CGBitmapContextCreate on the iPhone/iPad

toastie picture toastie · Apr 12, 2010 · Viewed 11.9k times · Source

I have a method that needs to parse through a bunch of large PNG images pixel by pixel (the PNGs are 600x600 pixels each). It seems to work great on the Simulator, but on the device (iPad), i get an EXC_BAD_ACCESS in some internal memory copying function. It seems the size is the culprit because if I try it on smaller images, everything seems to work. Here's the memory related meat of method below.

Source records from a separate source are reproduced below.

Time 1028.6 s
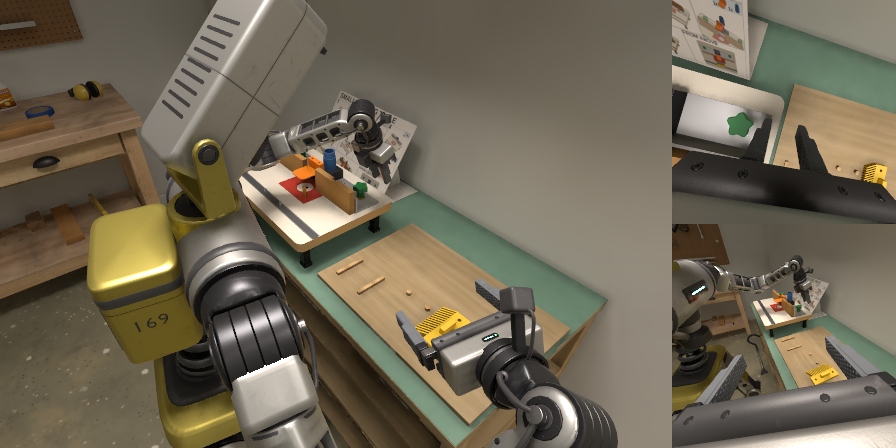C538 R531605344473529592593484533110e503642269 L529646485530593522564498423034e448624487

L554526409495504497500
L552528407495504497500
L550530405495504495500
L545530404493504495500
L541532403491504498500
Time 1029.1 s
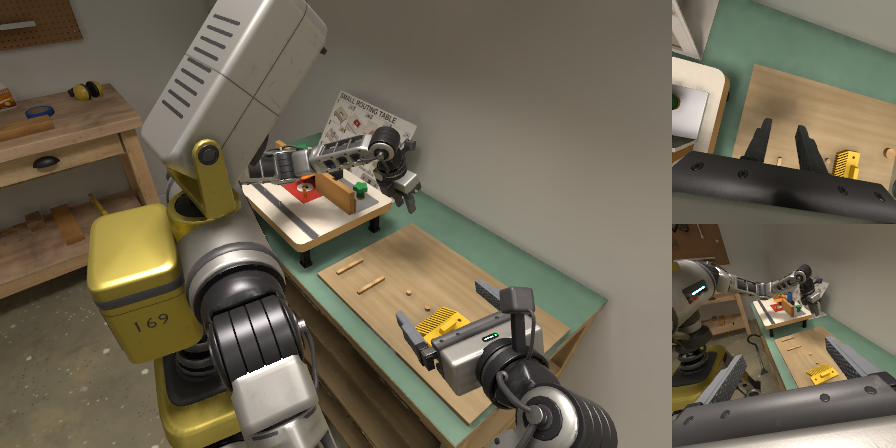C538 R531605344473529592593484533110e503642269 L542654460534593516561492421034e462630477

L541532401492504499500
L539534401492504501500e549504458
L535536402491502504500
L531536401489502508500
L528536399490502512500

+ (CGRect) getAlphaBoundsForUImage: (UIImage*) image 
{    
    CGImageRef imageRef = [image CGImage];

NSUInteger width = CGImageGetWidth(imageRef);
NSUInteger height = CGImageGetHeight(imageRef);
CGColorSpaceRef colorSpace = CGColorSpaceCreateDeviceRGB();

unsigned char *rawData = malloc(height * width * 4);
memset(rawData,0,height * width * 4);

NSUInteger bytesPerPixel = 4;
NSUInteger bytesPerRow = bytesPerPixel * width;
NSUInteger bitsPerComponent = 8;
CGContextRef context = CGBitmapContextCreate(rawData, width, height, bitsPerComponent, bytesPerRow, colorSpace, kCGImageAlphaPremultipliedLast | kCGBitmapByteOrder32Big);

CGColorSpaceRelease(colorSpace);

CGContextDrawImage(context, CGRectMake(0, 0, width, height), imageRef);
CGContextRelease(context);

/* non-memory related stuff */

free(rawData);

When I run this on a bunch of images, it runs 12 times and then craps out, while on the simulator it runs no problem. Do you guys have any ideas?

Answer

Duncan C picture Duncan C · Feb 26, 2012

Running 12 times and then crashing sounds like a running out of memory problem. It might be that internally the CGContext is creating some large autoreleased structures. Since you're doing this in a loop, they are not getting freed, so you run out of memory and die.

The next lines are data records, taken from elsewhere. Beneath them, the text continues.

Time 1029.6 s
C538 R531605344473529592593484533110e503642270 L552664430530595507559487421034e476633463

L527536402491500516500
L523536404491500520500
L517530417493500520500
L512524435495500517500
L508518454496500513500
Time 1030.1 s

I'm not sure how Core Foundation deals with temporary objects though. I don't think CF objects have the equivalent of autorelease, and a Core Graphics context is almost certainly dealing with CF objects rather than NSObjects.

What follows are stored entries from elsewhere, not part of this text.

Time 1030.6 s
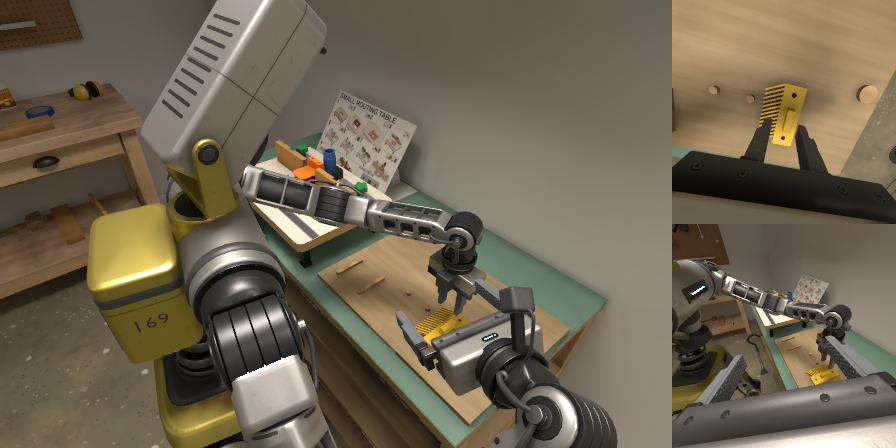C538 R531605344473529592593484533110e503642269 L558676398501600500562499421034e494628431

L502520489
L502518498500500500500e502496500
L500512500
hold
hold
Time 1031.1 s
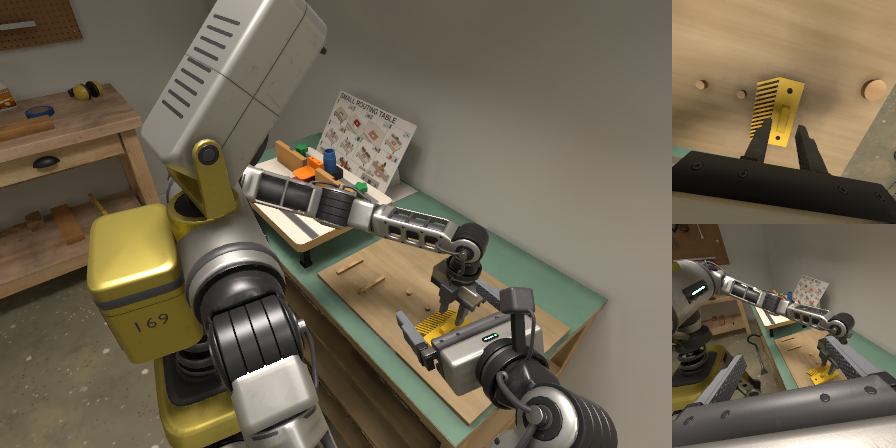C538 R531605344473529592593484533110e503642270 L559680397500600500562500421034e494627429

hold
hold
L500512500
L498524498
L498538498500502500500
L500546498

To reduce the memory churn in your code, I would suggest refactoring it to create an offscreen CGContext once before you start processing, and use it repeatedly to process each image. Then release it when you are done. That is going to be faster in any case (since you aren't allocating huge data structures on each pass through the loop.)

I'll wager that will eliminate your crash problem, and I bet it also makes your code much, much faster. Memory allocation is very slow compared to other operations, and you're slinging around some pretty big data structures to handle 600x600 pixel RGBA images.